Reading Books. Loving Dogs, Poets And Some Authors

Three book spines facing front

Something Old, Something New

I’ve been on what feels like a marathon reading binge these past two weeks. If I’m not pulling a library book out of the pile that I’ve stacked on the floor of my study, I’m taking one off of the night stand: can I possibly get even more reading time in before I fall asleep?

Don’t let the photo lull you into a complacent sense of thinking you know what my book appetites are – although I did make it easy for you to do just that now, didn’t I?

I’ve discovered CS Harris, a woman who writes a Regency England series about a guy named Sebastian St Cyr – I’m flying through these out of order. It’s like being on a hormonal chocolate high when you can’t read eat fast enough to satisfy the cravings.

Two of my favorite poets have recently published: Mary Oliver and Sharon Olds. I keep these two books on the top of the book pile on my night stand. Buying them sent me out to the Barnes And Noble book store on Monroe Ave. Twice. The first time, I had to rethink my purchases because Sharon Old’s new book of poems, Stag’s Leap, wasn’t on the shelf. In fact, it wasn’t anywhere in the store. Which, one of the employees assured me, wasn’t a good thing, but she was happy to order it for me.

I walked out of B&N that day with Mary Oliver’s Swan – Poems And Prose Poems and Little Boy Blue, by Kim Kavin. Quite the interesting mix of women and dogs. Mary Oliver, long celebrated as one of our greatest American poets; her poems are about what she sees every day: birds, trees, the sky; the beach, the play of light in the forest; foxes, insects; love – having it and grieving its loss. She writes about the dogs she’s had over the years and kisses.

Kim Kavin’s experience as a professional journalist makes her the perfect author for Little Boy Blue. After adopting a young (male) hound-mix dog that she names Blue, she gets curious about  his background. When she finds out that he was scheduled to be killed in the gas chamber that operates out of one of the animal shelters in North Carolina, she decides to find out as much as she can about how he was saved.

Like Mary Oliver, Kim Kavin writes about the dogs she’s had over the years. Except that Kavin’s focus stays on dogs.
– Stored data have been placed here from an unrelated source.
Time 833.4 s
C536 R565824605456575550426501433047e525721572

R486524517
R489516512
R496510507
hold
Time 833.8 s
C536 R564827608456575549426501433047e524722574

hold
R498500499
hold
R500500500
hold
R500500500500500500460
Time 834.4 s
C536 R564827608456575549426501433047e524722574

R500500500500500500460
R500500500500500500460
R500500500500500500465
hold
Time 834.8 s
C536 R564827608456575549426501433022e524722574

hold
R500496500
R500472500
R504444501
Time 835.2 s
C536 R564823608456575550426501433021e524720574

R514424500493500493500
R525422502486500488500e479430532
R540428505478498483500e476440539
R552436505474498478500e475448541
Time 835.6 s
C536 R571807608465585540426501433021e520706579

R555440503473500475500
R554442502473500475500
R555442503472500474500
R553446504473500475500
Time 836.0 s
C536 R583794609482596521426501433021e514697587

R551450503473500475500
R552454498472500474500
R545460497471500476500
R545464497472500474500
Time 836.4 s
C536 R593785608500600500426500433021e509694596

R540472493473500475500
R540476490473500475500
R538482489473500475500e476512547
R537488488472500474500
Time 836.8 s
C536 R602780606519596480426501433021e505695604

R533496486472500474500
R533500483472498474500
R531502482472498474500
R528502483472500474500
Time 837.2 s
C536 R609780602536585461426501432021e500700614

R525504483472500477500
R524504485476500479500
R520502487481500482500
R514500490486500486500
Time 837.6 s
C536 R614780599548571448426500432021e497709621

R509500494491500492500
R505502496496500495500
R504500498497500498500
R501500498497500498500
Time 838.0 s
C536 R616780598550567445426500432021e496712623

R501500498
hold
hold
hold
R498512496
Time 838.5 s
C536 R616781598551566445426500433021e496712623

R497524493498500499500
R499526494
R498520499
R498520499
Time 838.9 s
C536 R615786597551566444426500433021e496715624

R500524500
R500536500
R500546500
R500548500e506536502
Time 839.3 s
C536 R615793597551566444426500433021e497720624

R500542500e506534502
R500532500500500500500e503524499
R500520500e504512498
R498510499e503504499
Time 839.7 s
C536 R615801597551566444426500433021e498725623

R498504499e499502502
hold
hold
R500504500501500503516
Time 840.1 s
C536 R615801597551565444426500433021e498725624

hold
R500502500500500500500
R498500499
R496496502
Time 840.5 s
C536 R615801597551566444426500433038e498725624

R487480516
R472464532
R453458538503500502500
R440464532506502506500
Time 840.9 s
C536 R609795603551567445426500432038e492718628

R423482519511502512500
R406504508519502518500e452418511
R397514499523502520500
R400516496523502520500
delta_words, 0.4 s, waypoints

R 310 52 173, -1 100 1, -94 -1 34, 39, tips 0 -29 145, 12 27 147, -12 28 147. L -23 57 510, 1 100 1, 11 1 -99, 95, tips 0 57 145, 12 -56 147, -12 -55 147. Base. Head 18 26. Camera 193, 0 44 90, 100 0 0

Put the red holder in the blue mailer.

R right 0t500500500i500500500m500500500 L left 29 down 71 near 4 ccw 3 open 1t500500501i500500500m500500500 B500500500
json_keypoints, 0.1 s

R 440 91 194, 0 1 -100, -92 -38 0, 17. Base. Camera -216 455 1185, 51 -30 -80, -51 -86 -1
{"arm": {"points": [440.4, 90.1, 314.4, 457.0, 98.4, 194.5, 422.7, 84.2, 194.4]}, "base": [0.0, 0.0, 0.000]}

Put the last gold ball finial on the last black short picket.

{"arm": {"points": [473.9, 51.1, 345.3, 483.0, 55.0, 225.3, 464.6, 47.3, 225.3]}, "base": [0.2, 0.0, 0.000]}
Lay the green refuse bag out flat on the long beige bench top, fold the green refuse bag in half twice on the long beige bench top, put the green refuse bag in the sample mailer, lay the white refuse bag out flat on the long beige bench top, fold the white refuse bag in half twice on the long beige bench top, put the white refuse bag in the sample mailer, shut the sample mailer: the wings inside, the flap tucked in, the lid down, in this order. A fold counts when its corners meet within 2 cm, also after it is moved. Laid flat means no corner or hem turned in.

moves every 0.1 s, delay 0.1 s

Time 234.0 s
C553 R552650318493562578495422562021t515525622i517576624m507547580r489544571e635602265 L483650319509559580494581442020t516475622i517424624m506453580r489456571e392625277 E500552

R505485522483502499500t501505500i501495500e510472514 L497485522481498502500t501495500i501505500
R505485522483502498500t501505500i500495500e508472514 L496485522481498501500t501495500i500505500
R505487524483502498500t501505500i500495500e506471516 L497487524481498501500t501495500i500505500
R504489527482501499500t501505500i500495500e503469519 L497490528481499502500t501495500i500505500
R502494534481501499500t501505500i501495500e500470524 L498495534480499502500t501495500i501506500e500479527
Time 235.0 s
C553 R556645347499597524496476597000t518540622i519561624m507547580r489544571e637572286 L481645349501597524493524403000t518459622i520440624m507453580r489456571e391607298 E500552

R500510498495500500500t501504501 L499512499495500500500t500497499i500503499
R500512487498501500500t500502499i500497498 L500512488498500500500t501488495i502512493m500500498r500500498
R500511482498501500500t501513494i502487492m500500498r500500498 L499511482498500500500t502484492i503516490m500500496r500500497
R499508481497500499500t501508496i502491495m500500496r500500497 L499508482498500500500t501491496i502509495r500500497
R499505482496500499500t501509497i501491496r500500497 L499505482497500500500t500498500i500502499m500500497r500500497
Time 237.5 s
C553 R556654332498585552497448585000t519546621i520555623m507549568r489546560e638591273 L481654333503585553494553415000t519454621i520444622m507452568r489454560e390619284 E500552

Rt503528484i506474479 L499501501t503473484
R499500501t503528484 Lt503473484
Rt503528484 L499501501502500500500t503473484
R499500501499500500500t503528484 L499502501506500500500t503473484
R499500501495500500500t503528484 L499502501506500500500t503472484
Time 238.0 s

Her meticulous research weaves together her personal adoption story around everything that she uncovers about how the adoption movement, washing seamlessly over our country, has become very like a tsunami.

I found Donald MCaig’s book and Job Michael Evan’s books in B&N’s used book section; probably the best nine bucks that I’ve spent this year! They are oldies but goodies; in one of my former lives, I had every single book that Evans wrote, including the first one that came out under the auspices of the Monks of New Skete. Do you know that story?

Those were the days when I was reading everything I could get my hands on about dogs: breed books, books on anatomy, dog behavior; fiction, essays, magazine articles. What I loved about reading the Job Michael Evans books was that I could see where his next book was going to come from.

And that might be where all of this rambling on about books is headed. Some books invite sequels. Some books can stand alone. But, if they’re going to take on lives of their own and live forever, they have to be compelling. They have to catch you up and not let you go until the last page. Go big or go home.